You often hear vendors mentioning their system has five 9s of uptime, but what exactly is uptime?
Some define uptime only for their own specific piece of technology. For example, a storage array with five 9s uptime, can only tolerate 5 minutes and 15 seconds of downtime per year, but if your network vendor also has a five 9 uptime specification and your power company and your data center and your internet provider and a whole lot of other components…. do the math!
- storage array
- Host (with virtual machines for example)
- data center Network
- data center power feed / power components
- internet / VPN / any connection to your office
- office network
- office power feed / power components
- your desktop pc / laptop
In my example there’s 9 consecutive failure domains.

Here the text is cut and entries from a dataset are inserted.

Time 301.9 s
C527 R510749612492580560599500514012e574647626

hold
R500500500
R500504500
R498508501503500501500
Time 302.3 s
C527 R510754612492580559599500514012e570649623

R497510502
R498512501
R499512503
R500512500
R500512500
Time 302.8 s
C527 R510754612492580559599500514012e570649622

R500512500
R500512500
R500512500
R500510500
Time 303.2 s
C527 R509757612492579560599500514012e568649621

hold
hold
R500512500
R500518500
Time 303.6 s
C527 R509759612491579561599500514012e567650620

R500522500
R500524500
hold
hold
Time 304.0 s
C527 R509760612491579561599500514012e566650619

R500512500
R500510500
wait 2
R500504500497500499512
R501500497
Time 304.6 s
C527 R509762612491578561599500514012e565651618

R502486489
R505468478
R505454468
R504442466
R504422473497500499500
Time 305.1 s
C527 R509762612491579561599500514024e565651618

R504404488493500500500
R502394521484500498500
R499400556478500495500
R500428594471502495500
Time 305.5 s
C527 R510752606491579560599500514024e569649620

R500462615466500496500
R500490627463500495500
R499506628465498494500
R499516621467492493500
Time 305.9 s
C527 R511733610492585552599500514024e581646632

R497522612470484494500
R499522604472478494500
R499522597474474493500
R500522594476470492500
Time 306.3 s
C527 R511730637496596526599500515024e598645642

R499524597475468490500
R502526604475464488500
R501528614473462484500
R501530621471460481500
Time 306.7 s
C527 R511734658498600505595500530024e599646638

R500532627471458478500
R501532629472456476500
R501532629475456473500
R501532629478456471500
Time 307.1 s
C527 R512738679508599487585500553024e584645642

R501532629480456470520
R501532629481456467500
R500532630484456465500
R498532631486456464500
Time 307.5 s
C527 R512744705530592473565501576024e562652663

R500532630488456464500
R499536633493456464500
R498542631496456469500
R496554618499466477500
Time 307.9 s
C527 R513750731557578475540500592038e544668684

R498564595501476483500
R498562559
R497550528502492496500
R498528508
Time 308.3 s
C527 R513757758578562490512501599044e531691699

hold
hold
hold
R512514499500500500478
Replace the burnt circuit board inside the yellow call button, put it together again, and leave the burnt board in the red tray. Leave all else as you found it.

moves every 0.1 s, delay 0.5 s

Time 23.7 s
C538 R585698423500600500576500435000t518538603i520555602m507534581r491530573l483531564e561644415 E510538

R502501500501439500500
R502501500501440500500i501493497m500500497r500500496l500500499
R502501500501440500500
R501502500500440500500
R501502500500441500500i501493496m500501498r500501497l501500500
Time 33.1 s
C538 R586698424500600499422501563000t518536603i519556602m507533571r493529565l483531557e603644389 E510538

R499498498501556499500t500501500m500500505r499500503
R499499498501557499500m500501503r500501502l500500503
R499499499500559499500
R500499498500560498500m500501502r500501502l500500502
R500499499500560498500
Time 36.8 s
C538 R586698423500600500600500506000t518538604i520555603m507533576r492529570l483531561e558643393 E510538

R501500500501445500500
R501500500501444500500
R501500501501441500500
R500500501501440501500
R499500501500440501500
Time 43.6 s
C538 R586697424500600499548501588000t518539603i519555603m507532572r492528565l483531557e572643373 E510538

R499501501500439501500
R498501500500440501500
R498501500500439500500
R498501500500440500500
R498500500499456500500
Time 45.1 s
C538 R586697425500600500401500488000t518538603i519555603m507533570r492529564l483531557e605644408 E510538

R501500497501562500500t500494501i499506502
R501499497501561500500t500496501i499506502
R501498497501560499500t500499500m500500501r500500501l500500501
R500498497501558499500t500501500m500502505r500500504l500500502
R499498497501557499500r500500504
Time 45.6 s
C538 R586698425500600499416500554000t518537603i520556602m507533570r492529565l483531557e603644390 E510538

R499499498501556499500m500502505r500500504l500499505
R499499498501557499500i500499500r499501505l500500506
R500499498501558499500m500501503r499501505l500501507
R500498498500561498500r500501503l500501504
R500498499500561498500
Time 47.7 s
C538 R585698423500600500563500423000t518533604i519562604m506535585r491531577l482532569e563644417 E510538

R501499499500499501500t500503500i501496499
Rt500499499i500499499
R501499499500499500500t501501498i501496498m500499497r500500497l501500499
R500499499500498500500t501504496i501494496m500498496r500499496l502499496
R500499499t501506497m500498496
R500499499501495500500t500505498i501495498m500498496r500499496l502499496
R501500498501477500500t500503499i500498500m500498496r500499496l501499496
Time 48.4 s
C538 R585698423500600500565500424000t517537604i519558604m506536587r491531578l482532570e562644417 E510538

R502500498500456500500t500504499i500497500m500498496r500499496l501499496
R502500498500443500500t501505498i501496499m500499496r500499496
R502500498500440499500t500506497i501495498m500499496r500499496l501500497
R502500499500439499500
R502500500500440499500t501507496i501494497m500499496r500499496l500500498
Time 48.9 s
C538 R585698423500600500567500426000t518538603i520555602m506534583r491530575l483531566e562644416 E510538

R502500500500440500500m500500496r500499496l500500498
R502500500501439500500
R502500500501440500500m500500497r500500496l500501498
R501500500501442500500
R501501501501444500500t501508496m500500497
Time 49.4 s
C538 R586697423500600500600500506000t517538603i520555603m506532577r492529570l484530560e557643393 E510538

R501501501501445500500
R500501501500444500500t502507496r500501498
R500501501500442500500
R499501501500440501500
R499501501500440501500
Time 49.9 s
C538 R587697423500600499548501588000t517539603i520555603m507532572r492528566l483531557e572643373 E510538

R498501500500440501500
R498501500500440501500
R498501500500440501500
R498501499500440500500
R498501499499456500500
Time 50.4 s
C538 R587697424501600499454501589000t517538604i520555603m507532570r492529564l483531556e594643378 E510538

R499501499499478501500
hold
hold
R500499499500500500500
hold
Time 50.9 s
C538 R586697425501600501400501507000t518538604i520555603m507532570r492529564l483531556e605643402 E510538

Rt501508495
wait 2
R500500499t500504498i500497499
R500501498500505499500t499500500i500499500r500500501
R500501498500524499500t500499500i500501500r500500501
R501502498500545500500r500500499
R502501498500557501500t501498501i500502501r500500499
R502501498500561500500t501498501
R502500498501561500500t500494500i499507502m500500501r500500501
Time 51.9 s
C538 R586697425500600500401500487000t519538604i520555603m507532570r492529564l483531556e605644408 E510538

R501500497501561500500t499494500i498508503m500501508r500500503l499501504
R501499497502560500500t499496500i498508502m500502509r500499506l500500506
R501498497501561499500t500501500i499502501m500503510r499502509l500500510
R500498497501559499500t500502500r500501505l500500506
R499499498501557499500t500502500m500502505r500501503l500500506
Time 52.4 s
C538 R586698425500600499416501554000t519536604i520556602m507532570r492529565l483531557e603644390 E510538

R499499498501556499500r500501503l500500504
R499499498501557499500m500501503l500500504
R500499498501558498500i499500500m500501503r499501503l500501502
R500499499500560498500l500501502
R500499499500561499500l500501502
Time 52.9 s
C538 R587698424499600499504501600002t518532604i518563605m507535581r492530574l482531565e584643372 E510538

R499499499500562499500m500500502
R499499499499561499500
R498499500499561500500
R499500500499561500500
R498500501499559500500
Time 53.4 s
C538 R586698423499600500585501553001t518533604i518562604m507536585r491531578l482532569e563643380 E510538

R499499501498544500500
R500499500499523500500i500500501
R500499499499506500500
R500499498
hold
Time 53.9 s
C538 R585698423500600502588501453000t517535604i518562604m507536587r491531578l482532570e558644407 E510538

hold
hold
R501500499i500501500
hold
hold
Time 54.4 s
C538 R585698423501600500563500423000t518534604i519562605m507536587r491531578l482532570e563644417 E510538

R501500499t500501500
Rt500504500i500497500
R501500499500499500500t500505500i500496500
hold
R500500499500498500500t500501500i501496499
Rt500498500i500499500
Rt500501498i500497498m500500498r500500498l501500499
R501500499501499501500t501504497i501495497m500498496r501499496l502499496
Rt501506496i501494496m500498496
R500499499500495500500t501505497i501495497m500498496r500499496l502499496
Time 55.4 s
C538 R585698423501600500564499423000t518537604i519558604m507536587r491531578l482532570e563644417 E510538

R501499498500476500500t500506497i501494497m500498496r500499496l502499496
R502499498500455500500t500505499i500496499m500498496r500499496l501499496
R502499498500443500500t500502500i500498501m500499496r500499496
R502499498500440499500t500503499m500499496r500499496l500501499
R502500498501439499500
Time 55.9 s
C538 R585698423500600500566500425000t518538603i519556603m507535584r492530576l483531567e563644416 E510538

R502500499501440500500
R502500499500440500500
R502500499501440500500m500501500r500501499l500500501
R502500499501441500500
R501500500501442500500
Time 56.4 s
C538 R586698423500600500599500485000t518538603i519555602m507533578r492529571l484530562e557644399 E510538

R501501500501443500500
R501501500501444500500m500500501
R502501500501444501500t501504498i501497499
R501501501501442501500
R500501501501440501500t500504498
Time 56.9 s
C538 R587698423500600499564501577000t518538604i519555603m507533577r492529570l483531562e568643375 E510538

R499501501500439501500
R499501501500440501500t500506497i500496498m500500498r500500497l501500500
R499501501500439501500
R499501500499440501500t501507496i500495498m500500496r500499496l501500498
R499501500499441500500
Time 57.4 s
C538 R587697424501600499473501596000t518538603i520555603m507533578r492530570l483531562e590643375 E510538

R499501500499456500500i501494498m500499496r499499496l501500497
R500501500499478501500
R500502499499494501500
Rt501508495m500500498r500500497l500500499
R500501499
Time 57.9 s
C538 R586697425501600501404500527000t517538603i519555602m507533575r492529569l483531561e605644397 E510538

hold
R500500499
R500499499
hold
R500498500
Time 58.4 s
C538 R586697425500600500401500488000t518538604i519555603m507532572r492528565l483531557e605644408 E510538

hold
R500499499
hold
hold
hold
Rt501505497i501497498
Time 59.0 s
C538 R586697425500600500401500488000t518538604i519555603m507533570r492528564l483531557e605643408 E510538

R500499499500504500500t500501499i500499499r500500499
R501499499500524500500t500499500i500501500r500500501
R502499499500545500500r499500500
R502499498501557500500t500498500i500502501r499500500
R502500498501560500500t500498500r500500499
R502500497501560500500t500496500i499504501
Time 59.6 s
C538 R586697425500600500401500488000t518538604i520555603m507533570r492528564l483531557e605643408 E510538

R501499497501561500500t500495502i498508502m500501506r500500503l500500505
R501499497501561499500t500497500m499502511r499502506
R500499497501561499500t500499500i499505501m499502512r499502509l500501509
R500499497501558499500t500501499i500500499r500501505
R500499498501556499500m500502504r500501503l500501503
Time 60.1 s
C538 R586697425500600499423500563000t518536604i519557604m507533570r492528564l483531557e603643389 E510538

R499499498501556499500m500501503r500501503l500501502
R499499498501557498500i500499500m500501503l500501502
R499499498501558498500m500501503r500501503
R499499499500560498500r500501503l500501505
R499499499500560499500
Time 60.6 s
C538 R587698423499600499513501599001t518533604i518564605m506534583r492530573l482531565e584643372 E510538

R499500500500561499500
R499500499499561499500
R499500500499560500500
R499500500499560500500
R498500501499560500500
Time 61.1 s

Suppose each “domain” has five 9s of guaranteed uptime, the math about the uptime for the end-user is:
0.99999ˆ9 (to the power of) = 0.99991
But let’s face it: not all components actually have five 9s uptime.
How much downtime is five 9s availability per year?
Well, this list shows how much downtime a certain number of nines is:
- 99.999% = 5 m 15 sec
- 99.99% = 52 m 36 sec
- 99.9% = 8 h 46 m
- 99% = 87 h 40 m –> I don’t know any component that has this much downtime per year
Let’s make a few assumptions:
- storage array: 99.999%
- SAN: 99.999%
- Host (with virtual machines for example): 99.99%
- data center Network: 99.99%
- data center power feed / power components: 99.999%
- internet / VPN / any connection to your office: 99.9%
- office network: 99.95%
- office power feed / power components: 99.95%
- your desktop pc / laptop: 99.5%
The uptime for this specific example is:
99.999% x 99.999% x 99.99% x 99.99% x 99.999% x 99.9% x 99.95% x 99.95% x 99.5%
This equals to 99.27% uptime in total and this equals to 63 hours of downtime per year.
As you can see that the weakest link weighs heavily on the amount of downtime per year. Improving uptime for a component that already has five 9s (Storage, SAN and DC power) makes the downtime go down to 62.4 hours.
But if the uptime of the desktop is improved from 99.5% to 99.9% the downtime goes down from 63 to 28 hours!!! Wait, WHAT?
So improving the weakest link has a much larger impact on uptime than hardening the toughest product?
In my opinion improving from five to 6 or even 7 nines uptime for a single component, when the whole “network” of component still has serious flaws, has little to no effect. It’s better to invest in buying better products that have 3 instead of 2 nines uptime (or similar).